Rashari pushed the nose of the glider upward, forcing the engine to work to its limit. Fantel’s nose twitched as she sensed the release of phantasma exhaust creating a dark reddish contrail behind them. Above the flat rooftops of the barracks Rashari forced their craft almost vertical, throwing Fantel back against her seat, the sudden pressure of momentum slamming the air from her lungs. The massive fourth wall loomed up directly in front of them, black as pitch and striped in brilliant multi-coloured light. The wall was so massive it seemed to have obliterated the night sky completely. Rashari pushed the glider up, up, chasing higher and higher over the endless expanse of the wall. Stomach and heart lodged in her throat Fantel squeezed her eyes tight shut. Their ascent seemed endless, yet at any moment they could be blasted out of the sky in flames. Abruptly Rasari levelled off their flight. Fantel’s eyes flew open and her stomach plummeted back down where it belonged, with far more speed and force than she was in any way happy about. She blinked amazed to see star speckled sky above and all around. They had made it. It was almost too much to believe.

Below them the slums of the fifth circle looked no less desolate from altitude than they did from the ground. A flash of light had Fantel looking up and straight ahead of her toward the imposing shadow of the fifth and final city wall. Rashari swore and wrenched the glider hard to the port side just as a line of fire opened up along the bulk of the fifth wall and a volley of cannonade blasts ripped through the night. The glider bobbed and weaved, rocked hither and thither in the path of the screaming missiles like a row boat in the wake of a galleon, yet somehow Rashari was able to steer them through the barrage unharmed. He set a course straight for the crest of the fifth wall.

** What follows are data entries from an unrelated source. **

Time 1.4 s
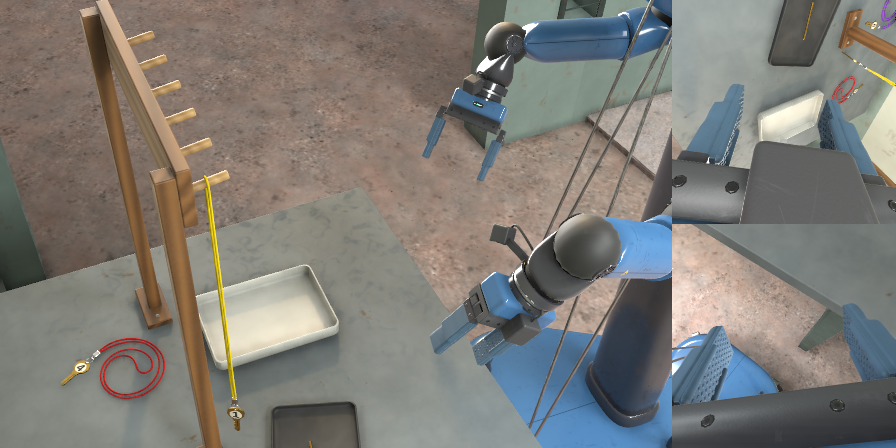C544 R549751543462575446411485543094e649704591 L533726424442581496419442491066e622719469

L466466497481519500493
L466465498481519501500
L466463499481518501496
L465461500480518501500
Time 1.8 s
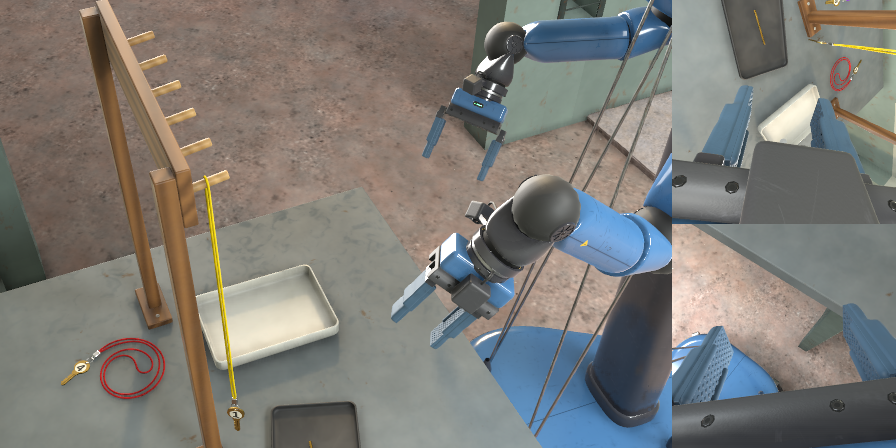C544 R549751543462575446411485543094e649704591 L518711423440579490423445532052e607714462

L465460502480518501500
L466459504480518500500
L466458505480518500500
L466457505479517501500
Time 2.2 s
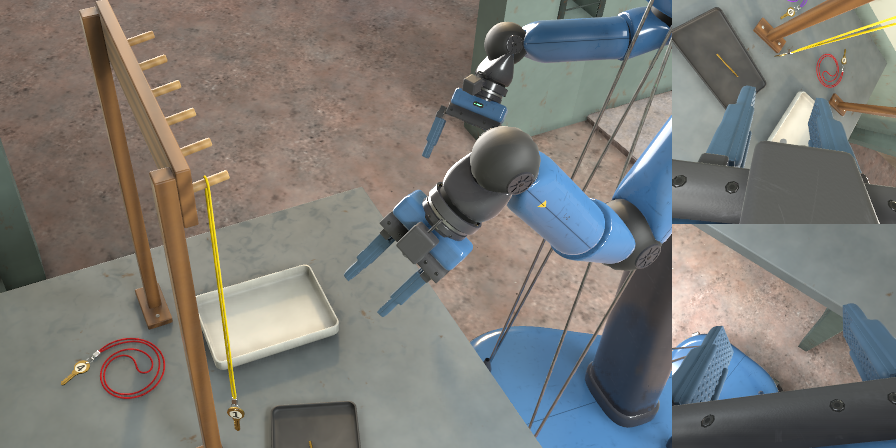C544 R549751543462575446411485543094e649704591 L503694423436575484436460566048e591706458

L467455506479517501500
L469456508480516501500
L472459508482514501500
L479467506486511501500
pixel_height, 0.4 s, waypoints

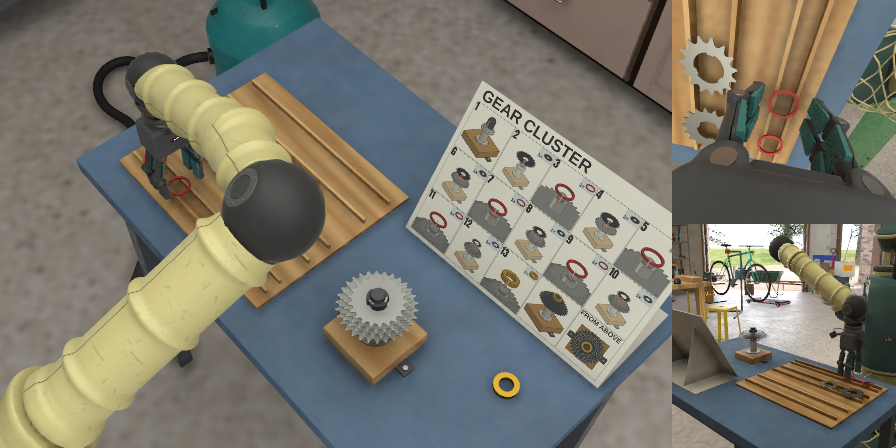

Fantel, unable to do a thing to aid their survival, could only watch in silent horror as the cannon balls fell to the ground, onto the wastes below. She could not see clearly enough whether any of the barrage fell on houses. Fire blossomed. Fantel tried to imagine what it must feel like to be down there, knowing that the cannon falling on her came from Aramantine soldiers, all because of two thieves in the night.

The glider sailed over the top of the fifth wall; the blazing eyes of a dozen searchlights glaring after them as they hit empty sky. They had escaped. They were free; before them lay the Battlan Steppes and untold dangers ahead. Fantel pulled the Heart of Anoush from the pocket of her coat, cupping the rounded stone in her palms. The Heart was dark, reflecting the black expanse of the night sky and the distant cold spark of the stars far, far away. It seemed such a trifling thing to cause so much destruction; was such a thing as this really worth the blood they had spilled?

Life is blood. It is pain. It is the freedom to bleed or make bleed.

In her hands the stone throbbed, and a bloom of darkling light flickered in the centre of the Heart. A voice whispered in her mind. I will be free, little Chimera –you shall release me from this prison. A flare of heat seared Fantel’s palms as a pulse of magic jolted through her. She gasped, breath snagging in her lungs. Pain acute and immediate, blossomed under her breastbone, as if she had been pierced through the heart. Everything went white. She could not move. In her mind she saw a pair of huge, delicate moth wings unfurl.

Yes, The voice of the Sereph Anoush purred, triumphant. You shall make an excellent host indeed.